次世代に繋ぐ力

ここ数日、興味深い発想に出会うことが多いので少しご紹介しようと思います。

ある男性が、日本の「島」で、貨幣社会や時間軸から切り離された世界を創ろうとしています。大きくはないけれど、そこそこ面積はあるので経済圏としては小さくありません。

目を向ければ、魚が絶え間なくとれる美しい海があり、野菜が勝手に育つ土があり、風が吹き、お米もとれて、伝統的な祭りがあって、古いけれど人が住まなくなった家が多数あり、暮らそうと思えば、何の不足もありません。

地方創生の名のもと、行政管轄の助成金の制度もありますが、それを使うとなると、通過するまでの手間暇や、制度を満たすための補強などで、かえってお金もかかる。

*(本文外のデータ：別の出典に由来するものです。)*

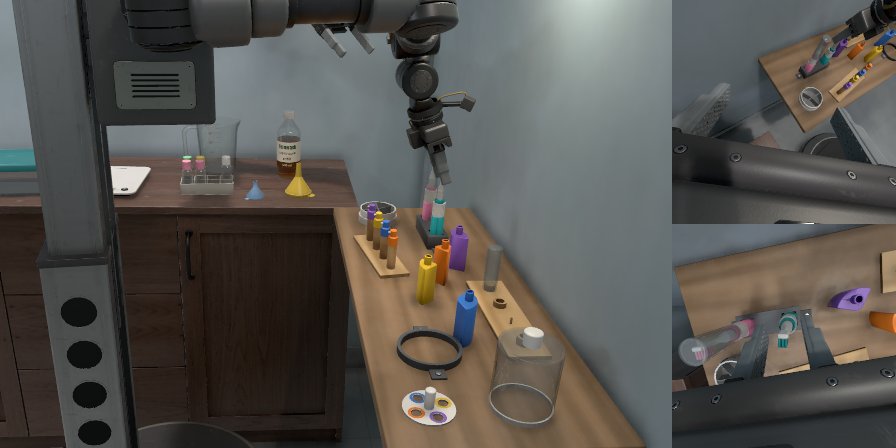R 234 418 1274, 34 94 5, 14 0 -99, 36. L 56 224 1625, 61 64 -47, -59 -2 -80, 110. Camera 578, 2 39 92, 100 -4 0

だから、こっそり自分のできる範囲で進めているのです。

 

クラウドファンディングはどうですか、とのお声も掛かるようですが、彼は言います。

「べつに、急いでないから」。

 

そこには、「生きること=楽しむこと」の若い大学生達が転がり込んで、試行錯誤で出来ることから始めている。

多く稼ごうとも思ってない。

早く進めようとも思ってない。

自分の代で終わらないとき、

誰かが引き継いでくれればいいから。

 

「完成」という集大成を迎えた瞬間、崩壊を辿るのは万物共通の法則。

 

「がむしゃらに完成を目指すより、たとえ何も持っていなくても、ゆったり、人間らしく暮らしていける世界を永遠に続く形で創れたらいいなと思ってる。」

 


完成を迎えなければ、ずっと続いていくから。

彼にはビジョンしかありません。

 

「いつまでに」「何を」「どういう手段で」と、盲目に走ることを教え込まれた現代人たちへ、無言の一石を投じた形です。

人生100年時代と認知されるようになりましたが、そこにある時間の概念はせいぜい100年。

その先の世代へ繋いでいくこと思う時200年、300年ともっともっと長いスパンでの視野が広がってくるのです。

 

長い長い悠久の時の中で、自分の命をどう燃やすか。

 

その発想を持った時、人は「自分一人」の枠組みを超えざる得ません。

 

自分の世代で何かを終わらせようと思うより、バトンタッチを前提で創造していく。

本来、DNAがそうであるように。

 

これはまだ、ある島での物語に過ぎません。


今の世界は「資本主義」という別の価値観で回っていて、どちらがいい、悪いではありません。

 

ただ、思考の枠を超えて新しい何かを創造するとき、全く真逆の価値観が、本当に守っていかなくてはならない何かを思い出させてくれることがある。

彼の話を聞いていると、そんな風に思うのです。